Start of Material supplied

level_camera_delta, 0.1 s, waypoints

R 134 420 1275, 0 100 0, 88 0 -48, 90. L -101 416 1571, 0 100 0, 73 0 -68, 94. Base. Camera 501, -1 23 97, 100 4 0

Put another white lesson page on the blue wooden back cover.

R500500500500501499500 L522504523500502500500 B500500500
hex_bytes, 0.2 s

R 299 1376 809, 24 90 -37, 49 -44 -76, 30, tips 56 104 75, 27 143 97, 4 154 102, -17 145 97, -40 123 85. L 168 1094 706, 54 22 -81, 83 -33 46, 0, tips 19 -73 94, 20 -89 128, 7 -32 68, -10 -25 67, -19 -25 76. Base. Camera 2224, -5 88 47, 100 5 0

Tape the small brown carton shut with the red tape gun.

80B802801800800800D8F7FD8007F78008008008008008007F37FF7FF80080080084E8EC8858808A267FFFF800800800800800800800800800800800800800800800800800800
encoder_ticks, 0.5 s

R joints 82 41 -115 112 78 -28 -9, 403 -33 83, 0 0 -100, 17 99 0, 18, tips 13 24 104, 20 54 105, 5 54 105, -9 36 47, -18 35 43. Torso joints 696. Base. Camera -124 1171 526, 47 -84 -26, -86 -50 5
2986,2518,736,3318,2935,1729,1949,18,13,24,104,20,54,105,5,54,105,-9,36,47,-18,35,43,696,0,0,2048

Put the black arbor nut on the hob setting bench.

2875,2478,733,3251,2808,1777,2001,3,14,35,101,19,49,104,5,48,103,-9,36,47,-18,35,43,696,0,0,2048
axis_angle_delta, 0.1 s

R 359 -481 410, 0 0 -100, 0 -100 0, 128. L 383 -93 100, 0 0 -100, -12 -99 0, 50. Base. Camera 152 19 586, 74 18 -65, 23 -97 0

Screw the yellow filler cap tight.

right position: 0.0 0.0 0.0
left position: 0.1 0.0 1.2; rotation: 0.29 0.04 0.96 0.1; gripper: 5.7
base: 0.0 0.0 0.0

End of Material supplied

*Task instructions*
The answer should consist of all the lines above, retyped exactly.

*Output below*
level_camera_delta, 0.1 s, waypoints

R 134 420 1275, 0 100 0, 88 0 -48, 90. L -101 416 1571, 0 100 0, 73 0 -68, 94. Base. Camera 501, -1 23 97, 100 4 0

Put another white lesson page on the blue wooden back cover.

R500500500500501499500 L522504523500502500500 B500500500
hex_bytes, 0.2 s

R 299 1376 809, 24 90 -37, 49 -44 -76, 30, tips 56 104 75, 27 143 97, 4 154 102, -17 145 97, -40 123 85. L 168 1094 706, 54 22 -81, 83 -33 46, 0, tips 19 -73 94, 20 -89 128, 7 -32 68, -10 -25 67, -19 -25 76. Base. Camera 2224, -5 88 47, 100 5 0

Tape the small brown carton shut with the red tape gun.

80B802801800800800D8F7FD8007F78008008008008008007F37FF7FF80080080084E8EC8858808A267FFFF800800800800800800800800800800800800800800800800800800
encoder_ticks, 0.5 s

R joints 82 41 -115 112 78 -28 -9, 403 -33 83, 0 0 -100, 17 99 0, 18, tips 13 24 104, 20 54 105, 5 54 105, -9 36 47, -18 35 43. Torso joints 696. Base. Camera -124 1171 526, 47 -84 -26, -86 -50 5
2986,2518,736,3318,2935,1729,1949,18,13,24,104,20,54,105,5,54,105,-9,36,47,-18,35,43,696,0,0,2048

Put the black arbor nut on the hob setting bench.

2875,2478,733,3251,2808,1777,2001,3,14,35,101,19,49,104,5,48,103,-9,36,47,-18,35,43,696,0,0,2048
axis_angle_delta, 0.1 s

R 359 -481 410, 0 0 -100, 0 -100 0, 128. L 383 -93 100, 0 0 -100, -12 -99 0, 50. Base. Camera 152 19 586, 74 18 -65, 23 -97 0

Screw the yellow filler cap tight.

right position: 0.0 0.0 0.0
left position: 0.1 0.0 1.2; rotation: 0.29 0.04 0.96 0.1; gripper: 5.7
base: 0.0 0.0 0.0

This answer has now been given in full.